For this week's Flash! Friday, the novel prompt was Macbeth. So of course, my story HAD to feature a death, or two. In case you'd forgotten all the details of the Bard's classic tale of treachery, here are the elements we had to incorporate.
* Conflict: man v man (not gender specific, even though pretty much all the women in this play DIE)
* Character (choose at least one): an ambitious general, an overly ambitious wife, a soothsayer, a doomed king, a drunk porter
* Theme (choose one): ambition, dangers of power, fate vs free will
* Setting (choose one): a battlefield; a castle; a cavern; a mysterious forest
Here is the photo we could have used.
I came up with the idea for the second one below first. But I knew it would be more metaphorical. (Or maybe it's allegorical.) And I wanted a concrete, straightforward story as well. That led to "Events Triggered"
It wasn't supposed to end like this. Of
course, when naïveté
and firearms are thrown together, things rarely go as planned.
For years, my husband begged me to come
along on a hunting trip, despite my professed incompetence – no,
clumsiness – with guns. Finally I tired of the badgering and
relented.
He decided I should learn "in the
field," rather than on a shooting range. He tried to coach me,
to reassure me. But my hands wouldn't stop shaking. The second I
pulled the trigger, we both realized this whole thing had been one
big mistake.
Screaming for help was no use. Couldn't
call 911, either. Zero bars.
Then the other hunter stumbled upon us.
He saw my husband lying there, bleeding. "Let me get help,"
he said, pulling out a satellite phone. The bullet between his eyes
made me a double murderer. I hated taking an innocent, but he would
have ruined my plan, my perfect plan. I should be living the life of
a rich widow now. No, it wasn't supposed to end like this.
"Does the condemned have any other
last words?" the warden asked.
"Yes," I said. "Please
tell your executioners to hit my heart. Quick deaths are so much more
humane."
Since the scene with the drunken porter is one of my favorites, I tried to think about how to base a story on him. I started with the first stanza you see below. Then while cooking dinner, I brain-wrote the rest of "Collections."
Knock, knock, knock! Who's there,
i' the name of Beelzebub?
I rehearse my favorite Shakespearean
line as I push my luck down the street in a rickety shopping cart.

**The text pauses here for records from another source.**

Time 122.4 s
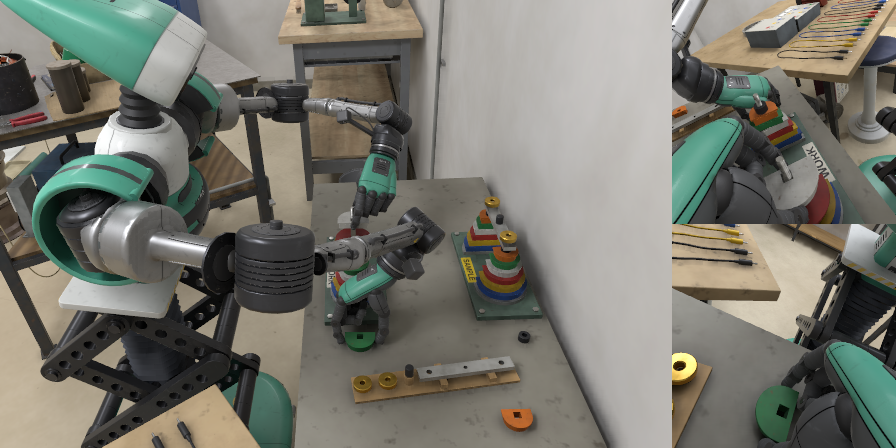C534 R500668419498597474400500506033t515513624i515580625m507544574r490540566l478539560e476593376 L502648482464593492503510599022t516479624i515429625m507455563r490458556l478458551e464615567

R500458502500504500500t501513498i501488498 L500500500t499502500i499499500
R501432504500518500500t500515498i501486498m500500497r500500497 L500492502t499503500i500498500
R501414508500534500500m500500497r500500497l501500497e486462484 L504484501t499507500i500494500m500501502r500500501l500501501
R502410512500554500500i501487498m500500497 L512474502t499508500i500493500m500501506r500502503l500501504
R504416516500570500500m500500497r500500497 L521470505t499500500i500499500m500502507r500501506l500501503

The daily migration of empty human casing scurrying through life
circumnavigates around me. Insanity, I have found, is a comforting
buffer against humanity.
I derive a certain twisted amusement
from watching them, and contemplating the inherent irony in knowing
that they prefer their lives, their demons over mine. The devil you
know, I suppose.
I collect whatever tickles my fancy.
One man's trash is another man's pleasure. Into my cart go the
unpunished good deed. The occasional good intention, which comes in
handy, as my road desperately needs paving.
And souls. The people in this city
rarely use them, and won’t miss them.
Until Judgment Day.
But by then, it will be too late.
Knock, knock! Who's there, in the
other
devil's name? Faith, here's an
equivocator...
Faith is a funny thing. People ignore
it, then manage to lose it, like spare change in the couch cushions.
They vow to find it. Some day. But the devil is in the details.
And walking down the street in their
midst.
So which is your favorite play by Shakespeare?